Fig 1. The relationship of LWIC emotion words to Subjective Wellbeing, depending on how many months of word use data are included. From Liu, Pan, et al. "Do Facebook status updates reflect subjective well-being?." Cyberpsychology, Behavior, and Social Networking 18.7 (2015): 373-379.APA

Another study from 2018, "Does Counting Emotion Words on Online Social Networks Provide a Window Into People’s Subjective Experience of Emotion? A Case Study on Facebook", showed no relationship between LIWC word percentage and self-reported affect; however, human judges reading the posts were able to predict affect poorly but meaningfully (correlations around 0.15.) They summarize their results (for 185 college students) by quoting Pennebaker et al (2003):

Virtually every psychologically based text analysis approach has started from the assumption that we can detect peoples’ emotional states by studying the emotion words they use... [but] in reviewing the various word use studies, it is striking how weakly emotion words predict people’s emotional state... taken together, it is our sense that emotion researchers should hesitate before embarking on studies that rely exclusively on the natural production of emotion words. (p. 571)

Finally, "Emotional States vs. Emotional Words in Social Media" (2015) found similar weak (~0.15) correlations between affective ratings and LIWC scores across 515 Facebook users:

...although we found a reliable correlation between negative affect on the PANAS and negative sentiment as measured by LIWC for Facebook status updates, at best the LIWC scores account for 4.2 percent of the variance in one’s reported negative affect.

Their analysis corroborates that 6 months of data is required, and suggests that this kind of analysis really only makes sense for a small subset of self-reported 'highly emotionally expressive' people.

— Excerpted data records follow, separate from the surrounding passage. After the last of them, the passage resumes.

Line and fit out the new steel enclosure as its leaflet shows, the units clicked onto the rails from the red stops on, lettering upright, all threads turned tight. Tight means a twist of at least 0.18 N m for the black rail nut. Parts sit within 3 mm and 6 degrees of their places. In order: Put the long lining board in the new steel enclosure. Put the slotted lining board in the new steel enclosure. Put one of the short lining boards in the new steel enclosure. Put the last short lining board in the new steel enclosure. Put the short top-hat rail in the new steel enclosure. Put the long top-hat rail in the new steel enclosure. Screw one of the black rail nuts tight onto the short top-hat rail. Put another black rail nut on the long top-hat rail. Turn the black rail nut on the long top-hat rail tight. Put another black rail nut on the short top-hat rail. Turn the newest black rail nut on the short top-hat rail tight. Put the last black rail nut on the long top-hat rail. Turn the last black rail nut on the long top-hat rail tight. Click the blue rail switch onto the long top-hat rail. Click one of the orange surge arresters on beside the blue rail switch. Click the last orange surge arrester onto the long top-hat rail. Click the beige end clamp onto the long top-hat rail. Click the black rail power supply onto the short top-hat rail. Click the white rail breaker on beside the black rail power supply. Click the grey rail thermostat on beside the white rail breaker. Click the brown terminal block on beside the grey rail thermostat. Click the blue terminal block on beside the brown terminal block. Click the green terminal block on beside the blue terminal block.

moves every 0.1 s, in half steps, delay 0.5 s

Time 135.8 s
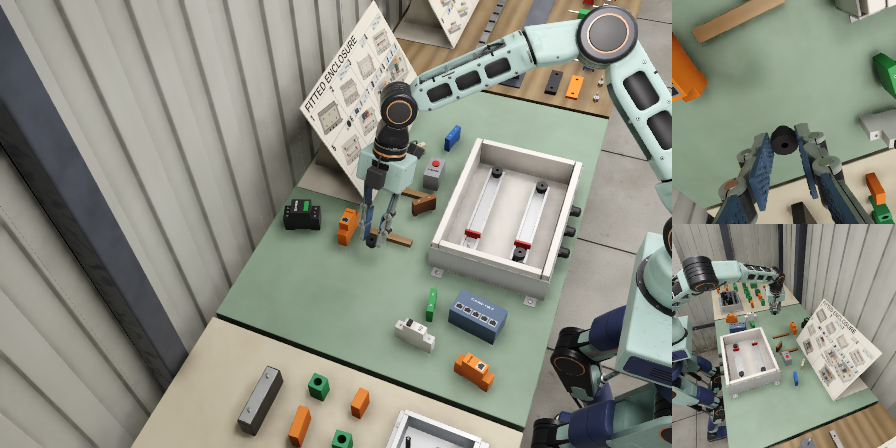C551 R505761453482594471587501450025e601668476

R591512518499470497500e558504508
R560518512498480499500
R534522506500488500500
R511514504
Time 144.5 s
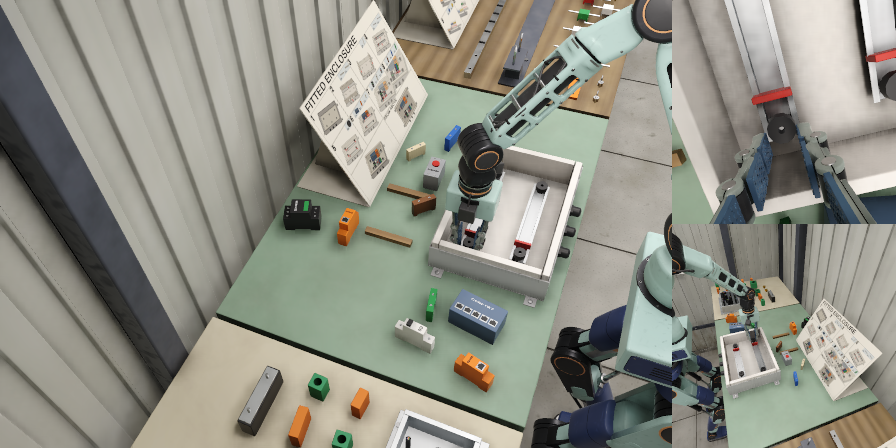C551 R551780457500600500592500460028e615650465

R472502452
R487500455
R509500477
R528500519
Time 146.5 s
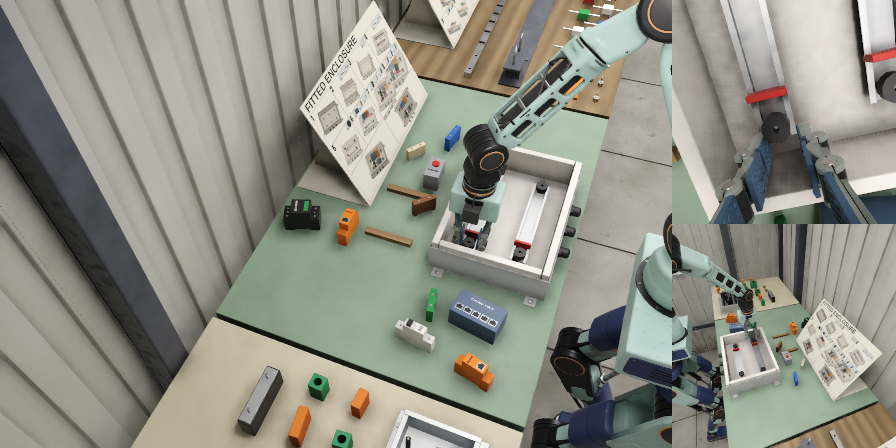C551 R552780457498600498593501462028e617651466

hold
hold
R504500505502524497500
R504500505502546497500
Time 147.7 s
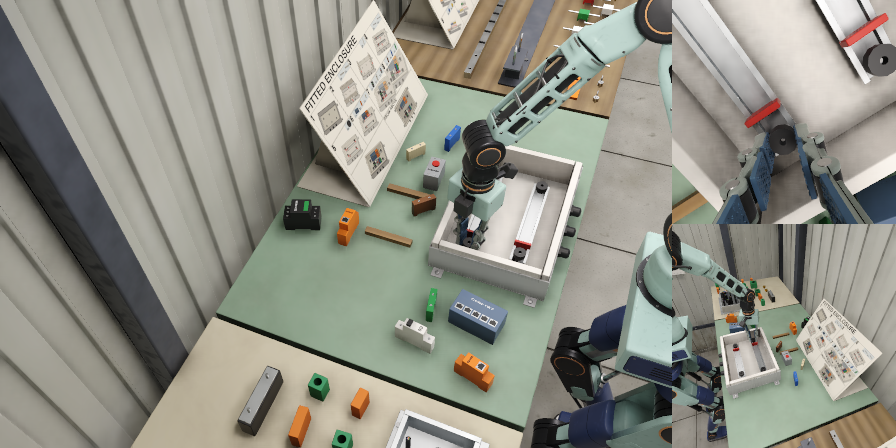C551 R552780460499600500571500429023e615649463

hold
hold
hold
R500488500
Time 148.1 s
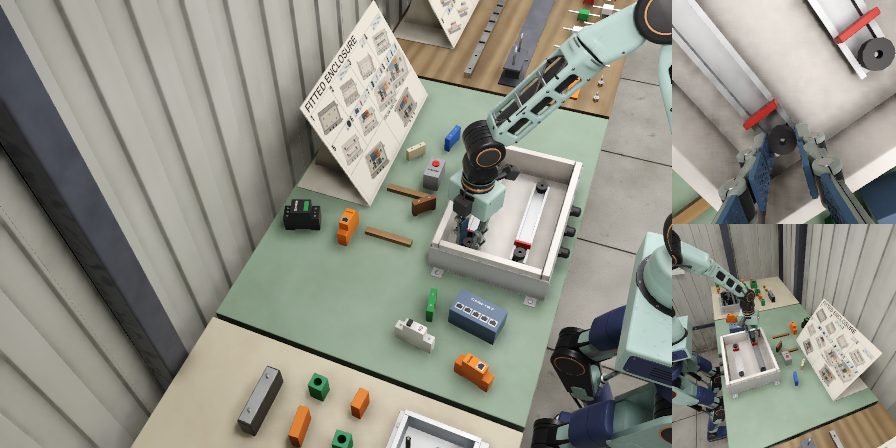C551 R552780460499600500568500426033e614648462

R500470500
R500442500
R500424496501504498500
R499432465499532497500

The conclusion is clear– in no way are changes in a week's worth of LIWC emotion word data indicative of any underlying emotional changes in Facebook users.  Even over long time scales, positive words seem meaningless as a predictive tool of underlying emotional state.

Finally

The Facebook Emotion Contagion study shows incredibly small changes in emotion word rates from an invasive intervention.  These changes seem to be explained largely by common usage patterns (a typical user will post an infrequent, congratulatory post on a positive personal announcement); for the unaccounted difference that remains, there is substantial evidence refuting the idea that LIWC word choice captures anything meaningful about a user's emotional state.  For even the most severe manipulations, we cannot trace a causal pathway through user emotional.

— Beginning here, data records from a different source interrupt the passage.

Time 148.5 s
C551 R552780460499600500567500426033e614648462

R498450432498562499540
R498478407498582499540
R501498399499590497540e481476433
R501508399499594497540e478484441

For such a simple study, it is remarkably hard work to contextualize for typical Facebook users.  The paper uses statistical techniques that increase the probability of finding an effect at the expense of obscuring how large of an effect occurs at what intensity of intervention and for whom.  The point estimates we're given are reweighted by intervention type and averaged over an uneven distribution of users.

That makes our job– to contextualize the meaningful implications– significantly harder.  Effect size matters.  Missing this nuance not only can create a media firestorm over a totally benign intervention, it can also undermine the scientific value of the research.

*  ∫x*p(x) from .1 to .9, where p(x) = x / (∫x from .1 to 0.9) to normalize it so it's a probability distribution with area 1.